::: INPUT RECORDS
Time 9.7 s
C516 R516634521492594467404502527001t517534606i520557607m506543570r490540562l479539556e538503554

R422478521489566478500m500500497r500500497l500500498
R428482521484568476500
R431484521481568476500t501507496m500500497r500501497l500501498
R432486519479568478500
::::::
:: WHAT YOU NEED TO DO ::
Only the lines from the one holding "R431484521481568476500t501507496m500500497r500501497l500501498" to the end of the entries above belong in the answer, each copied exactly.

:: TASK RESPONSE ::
R431484521481568476500t501507496m500500497r500501497l500501498
R432486519479568478500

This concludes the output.